About Ms. Smith

Teaching English, for me, is something that starts with my own relationship to language and literature. M
y life is, and has always been, shaped by the worlds books create. Reading has been a way for me to open my eyes and my mind, to discover the things I love, and the things I disagreed with. Beyond the power of the reading experience, the tools I gained from studying English, particularly those of writing and critical thinking, gave me the power to express my own ideas and the confidence to voice them. I hope that I will be able to share my enthusiasm about my subject with my students, and help them experience some of the joy I get from reading. However, I do not want to (nor do I think it is possible), to force my students to conform to my own tastes and ways of thinking. Instead, I hope that by helping students develop strong reading skills, I will help them become more perceptive thinkers. As Paolo Freire pointed out, “reading the world always precedes reading the word, and reading the word implies continually reading the world.” In short, the written word represents the world we live in, and knowing one becomes a way to know the other. By reading, and drawing understanding from what they read, students can better understand themselves, and the struggles and pleasures that that the world holds for them. Reading should be a way for students to know themselves better, and to think about who they are and what they want to be.
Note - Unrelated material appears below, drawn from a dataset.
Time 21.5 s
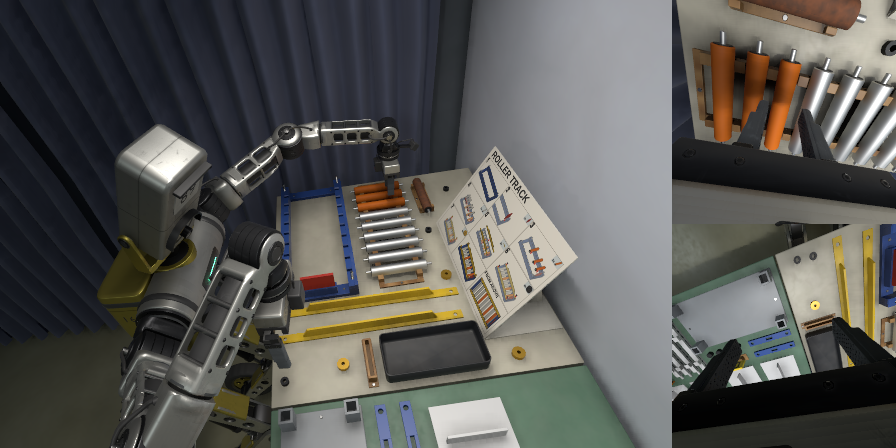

Further, I want my students to develop mastery of the written conventions of English. This mastery goes beyond knowledge of the rules of grammar and syntax, and familiarity with different styles and forms. Studying English should be a way for students to learn to communicate clearly and express ideas powerfully. It should also be a means for students to learn to think in more nuanced ways, so that they are then able to look at the world they live in with greater attention and understanding. It demands that students stretch their imaginations to visualize lives and places different from their own. If students study English with the goal of greater understanding and imagination, it will contribute to their development as open-minded, perceptive adults.